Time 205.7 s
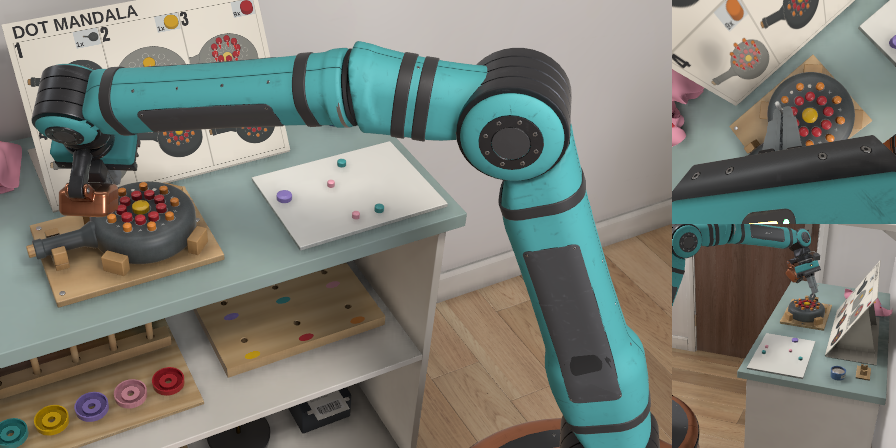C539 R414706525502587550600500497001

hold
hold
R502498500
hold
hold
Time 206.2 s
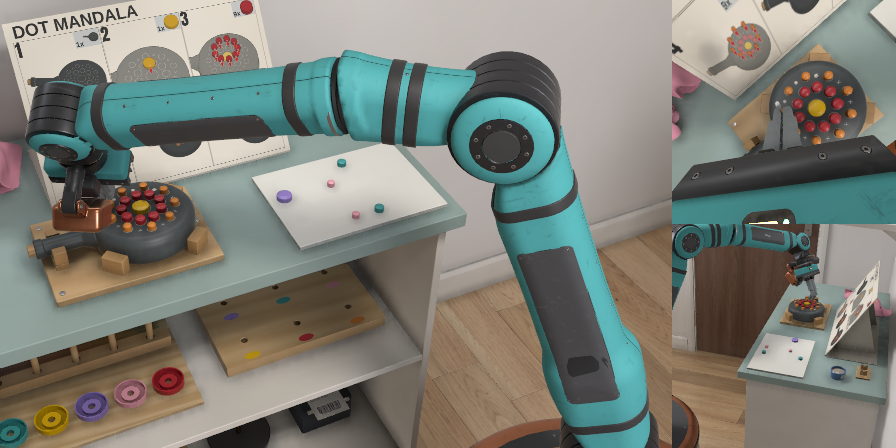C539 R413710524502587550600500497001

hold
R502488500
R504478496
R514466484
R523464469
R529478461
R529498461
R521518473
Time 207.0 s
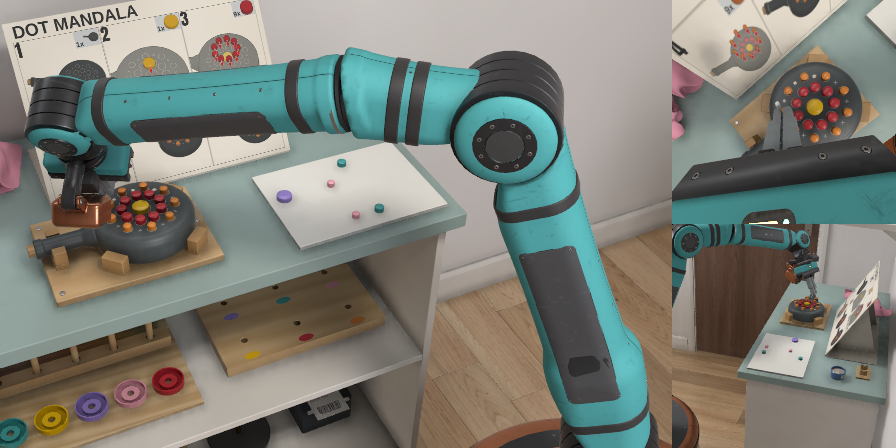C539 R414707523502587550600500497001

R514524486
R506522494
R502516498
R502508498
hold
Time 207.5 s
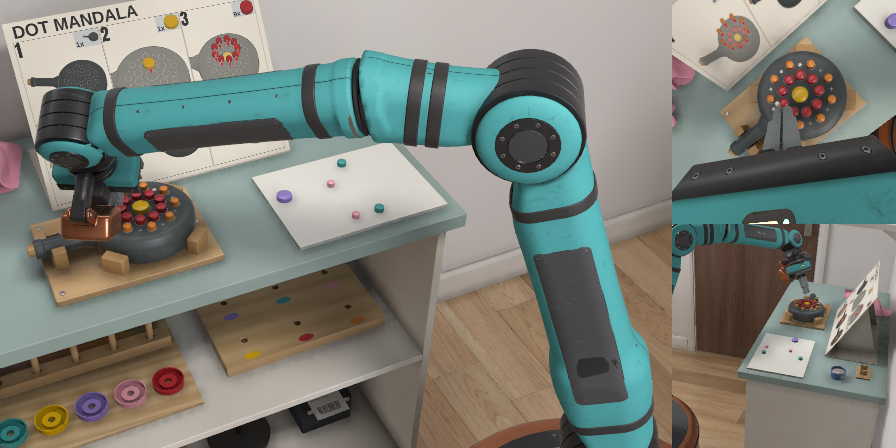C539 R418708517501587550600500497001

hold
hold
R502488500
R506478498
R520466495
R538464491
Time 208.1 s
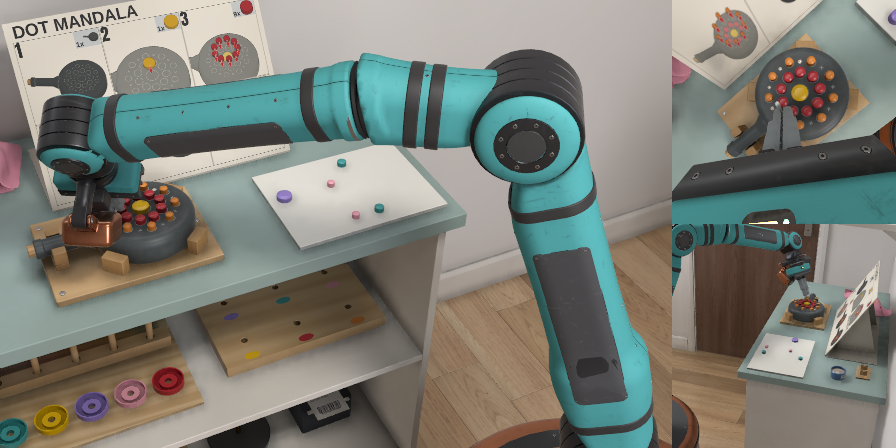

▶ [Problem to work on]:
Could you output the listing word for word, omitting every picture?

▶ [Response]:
Time 205.7 s
C539 R414706525502587550600500497001

hold
hold
R502498500
hold
hold
Time 206.2 s
C539 R413710524502587550600500497001

hold
R502488500
R504478496
R514466484
R523464469
R529478461
R529498461
R521518473
Time 207.0 s
C539 R414707523502587550600500497001

R514524486
R506522494
R502516498
R502508498
hold
Time 207.5 s
C539 R418708517501587550600500497001

hold
hold
R502488500
R506478498
R520466495
R538464491
Time 208.1 s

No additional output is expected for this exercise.